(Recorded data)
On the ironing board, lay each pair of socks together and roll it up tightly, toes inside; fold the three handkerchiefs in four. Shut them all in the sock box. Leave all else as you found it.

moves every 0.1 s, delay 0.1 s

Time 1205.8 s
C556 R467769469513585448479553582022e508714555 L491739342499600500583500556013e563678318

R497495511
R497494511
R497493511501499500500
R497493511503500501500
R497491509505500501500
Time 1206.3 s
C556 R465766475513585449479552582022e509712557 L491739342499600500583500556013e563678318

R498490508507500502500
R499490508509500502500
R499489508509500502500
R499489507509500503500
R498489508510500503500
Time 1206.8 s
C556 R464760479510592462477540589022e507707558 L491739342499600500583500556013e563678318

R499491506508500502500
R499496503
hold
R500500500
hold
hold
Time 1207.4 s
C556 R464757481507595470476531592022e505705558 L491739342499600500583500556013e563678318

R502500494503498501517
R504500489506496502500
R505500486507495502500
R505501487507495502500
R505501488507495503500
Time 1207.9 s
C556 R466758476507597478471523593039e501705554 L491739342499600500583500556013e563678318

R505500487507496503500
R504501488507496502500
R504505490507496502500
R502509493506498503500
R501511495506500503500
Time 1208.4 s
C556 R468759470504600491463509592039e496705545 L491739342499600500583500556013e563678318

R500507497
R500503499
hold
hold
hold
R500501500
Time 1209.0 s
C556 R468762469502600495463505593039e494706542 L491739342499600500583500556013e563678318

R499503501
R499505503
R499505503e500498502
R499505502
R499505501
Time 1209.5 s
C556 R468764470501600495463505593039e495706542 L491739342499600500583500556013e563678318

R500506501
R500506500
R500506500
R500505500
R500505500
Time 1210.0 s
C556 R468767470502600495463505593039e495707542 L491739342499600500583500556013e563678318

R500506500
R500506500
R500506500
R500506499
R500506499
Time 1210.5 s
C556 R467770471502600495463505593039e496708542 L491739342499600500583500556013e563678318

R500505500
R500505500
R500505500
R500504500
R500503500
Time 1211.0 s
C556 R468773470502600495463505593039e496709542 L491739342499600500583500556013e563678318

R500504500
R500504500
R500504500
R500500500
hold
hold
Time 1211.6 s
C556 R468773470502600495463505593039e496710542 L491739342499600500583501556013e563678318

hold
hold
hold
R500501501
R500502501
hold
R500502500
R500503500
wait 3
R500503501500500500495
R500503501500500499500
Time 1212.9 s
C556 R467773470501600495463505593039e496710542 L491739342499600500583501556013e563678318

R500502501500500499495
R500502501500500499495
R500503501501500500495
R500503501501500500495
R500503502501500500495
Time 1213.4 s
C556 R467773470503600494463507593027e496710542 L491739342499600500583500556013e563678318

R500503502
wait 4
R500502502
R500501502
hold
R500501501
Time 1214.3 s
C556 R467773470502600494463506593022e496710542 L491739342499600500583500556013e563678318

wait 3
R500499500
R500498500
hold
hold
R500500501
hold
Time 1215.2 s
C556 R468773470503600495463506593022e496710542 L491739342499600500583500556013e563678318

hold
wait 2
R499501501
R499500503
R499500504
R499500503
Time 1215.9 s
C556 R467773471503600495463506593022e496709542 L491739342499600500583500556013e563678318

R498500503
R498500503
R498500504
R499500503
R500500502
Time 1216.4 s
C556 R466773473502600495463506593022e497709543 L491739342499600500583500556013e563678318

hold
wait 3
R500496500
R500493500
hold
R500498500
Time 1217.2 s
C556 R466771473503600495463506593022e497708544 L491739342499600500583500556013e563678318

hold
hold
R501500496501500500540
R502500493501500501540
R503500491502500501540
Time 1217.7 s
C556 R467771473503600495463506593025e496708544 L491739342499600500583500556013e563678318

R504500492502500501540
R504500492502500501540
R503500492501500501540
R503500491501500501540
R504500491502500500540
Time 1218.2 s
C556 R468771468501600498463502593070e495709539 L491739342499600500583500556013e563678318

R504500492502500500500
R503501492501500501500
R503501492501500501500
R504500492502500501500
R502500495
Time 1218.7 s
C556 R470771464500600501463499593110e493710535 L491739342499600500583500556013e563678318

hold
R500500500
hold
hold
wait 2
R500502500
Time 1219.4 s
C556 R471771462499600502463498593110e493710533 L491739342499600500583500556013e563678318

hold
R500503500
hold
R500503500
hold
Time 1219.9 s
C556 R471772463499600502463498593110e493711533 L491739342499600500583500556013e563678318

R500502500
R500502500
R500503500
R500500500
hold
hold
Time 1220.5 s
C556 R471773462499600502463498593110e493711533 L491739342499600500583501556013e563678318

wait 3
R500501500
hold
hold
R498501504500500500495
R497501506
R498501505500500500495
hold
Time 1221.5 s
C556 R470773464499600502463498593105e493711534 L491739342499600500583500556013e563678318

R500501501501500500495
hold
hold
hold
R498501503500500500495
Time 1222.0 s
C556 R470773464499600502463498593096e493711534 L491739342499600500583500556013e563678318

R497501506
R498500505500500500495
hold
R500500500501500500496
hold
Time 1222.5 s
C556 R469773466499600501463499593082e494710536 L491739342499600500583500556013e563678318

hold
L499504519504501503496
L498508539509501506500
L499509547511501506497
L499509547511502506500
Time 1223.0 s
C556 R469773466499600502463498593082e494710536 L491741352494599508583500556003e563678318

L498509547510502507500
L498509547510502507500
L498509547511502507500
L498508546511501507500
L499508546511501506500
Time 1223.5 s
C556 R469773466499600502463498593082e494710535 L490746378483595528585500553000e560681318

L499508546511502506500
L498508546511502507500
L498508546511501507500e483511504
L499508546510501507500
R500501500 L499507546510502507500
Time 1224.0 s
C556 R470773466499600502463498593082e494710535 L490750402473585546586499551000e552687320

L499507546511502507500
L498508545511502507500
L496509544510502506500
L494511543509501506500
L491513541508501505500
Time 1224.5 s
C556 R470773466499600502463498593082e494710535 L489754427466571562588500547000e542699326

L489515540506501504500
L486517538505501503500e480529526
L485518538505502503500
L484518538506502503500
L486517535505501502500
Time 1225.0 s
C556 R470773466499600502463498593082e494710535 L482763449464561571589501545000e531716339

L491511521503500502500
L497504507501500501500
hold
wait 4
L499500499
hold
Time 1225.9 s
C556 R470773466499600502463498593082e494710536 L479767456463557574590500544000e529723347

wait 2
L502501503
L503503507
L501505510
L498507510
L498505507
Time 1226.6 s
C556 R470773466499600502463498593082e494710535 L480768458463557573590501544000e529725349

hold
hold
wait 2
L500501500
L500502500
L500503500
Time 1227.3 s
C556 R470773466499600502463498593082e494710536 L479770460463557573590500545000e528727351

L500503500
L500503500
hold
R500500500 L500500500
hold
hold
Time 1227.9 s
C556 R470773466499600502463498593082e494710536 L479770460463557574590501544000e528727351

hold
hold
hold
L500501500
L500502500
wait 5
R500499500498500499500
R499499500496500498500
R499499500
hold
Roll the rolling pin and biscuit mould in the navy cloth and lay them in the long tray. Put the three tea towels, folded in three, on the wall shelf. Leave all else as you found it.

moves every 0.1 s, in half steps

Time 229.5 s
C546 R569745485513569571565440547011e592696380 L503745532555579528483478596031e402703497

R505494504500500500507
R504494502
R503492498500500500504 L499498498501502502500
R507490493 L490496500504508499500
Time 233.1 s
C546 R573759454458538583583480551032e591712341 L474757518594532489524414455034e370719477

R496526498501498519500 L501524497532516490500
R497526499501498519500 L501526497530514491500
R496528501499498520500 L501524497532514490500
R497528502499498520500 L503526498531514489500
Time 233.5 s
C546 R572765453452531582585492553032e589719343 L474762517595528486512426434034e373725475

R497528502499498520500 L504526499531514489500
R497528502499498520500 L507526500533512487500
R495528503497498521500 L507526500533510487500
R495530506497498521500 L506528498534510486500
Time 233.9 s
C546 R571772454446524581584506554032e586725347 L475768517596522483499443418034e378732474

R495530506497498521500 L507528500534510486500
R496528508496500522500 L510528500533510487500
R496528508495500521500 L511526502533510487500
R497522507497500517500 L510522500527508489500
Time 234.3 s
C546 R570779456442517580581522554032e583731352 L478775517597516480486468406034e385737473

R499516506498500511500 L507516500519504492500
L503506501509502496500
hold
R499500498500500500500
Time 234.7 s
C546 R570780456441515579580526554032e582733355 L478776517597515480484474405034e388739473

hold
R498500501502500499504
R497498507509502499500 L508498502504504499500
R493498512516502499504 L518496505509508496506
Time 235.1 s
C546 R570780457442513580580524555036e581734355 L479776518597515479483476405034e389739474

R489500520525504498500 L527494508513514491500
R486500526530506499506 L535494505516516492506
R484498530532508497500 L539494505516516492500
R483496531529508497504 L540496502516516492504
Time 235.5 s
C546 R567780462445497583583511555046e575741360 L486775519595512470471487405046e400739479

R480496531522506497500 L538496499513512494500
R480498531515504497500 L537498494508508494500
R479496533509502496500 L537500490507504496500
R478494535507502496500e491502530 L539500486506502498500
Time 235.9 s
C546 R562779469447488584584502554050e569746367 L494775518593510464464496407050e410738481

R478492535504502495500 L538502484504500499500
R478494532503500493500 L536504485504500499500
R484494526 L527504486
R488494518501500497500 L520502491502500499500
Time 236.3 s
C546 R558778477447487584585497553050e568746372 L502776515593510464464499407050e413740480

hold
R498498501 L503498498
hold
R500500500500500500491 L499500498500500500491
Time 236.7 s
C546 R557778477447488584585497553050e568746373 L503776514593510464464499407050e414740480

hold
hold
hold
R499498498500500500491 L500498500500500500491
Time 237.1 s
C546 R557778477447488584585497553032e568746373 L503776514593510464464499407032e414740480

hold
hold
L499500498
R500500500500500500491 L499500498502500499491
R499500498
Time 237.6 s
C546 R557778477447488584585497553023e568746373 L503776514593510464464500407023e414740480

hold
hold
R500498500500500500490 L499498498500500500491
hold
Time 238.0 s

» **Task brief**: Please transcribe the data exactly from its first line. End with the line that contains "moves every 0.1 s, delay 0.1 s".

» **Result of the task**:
On the ironing board, lay each pair of socks together and roll it up tightly, toes inside; fold the three handkerchiefs in four. Shut them all in the sock box. Leave all else as you found it.

moves every 0.1 s, delay 0.1 s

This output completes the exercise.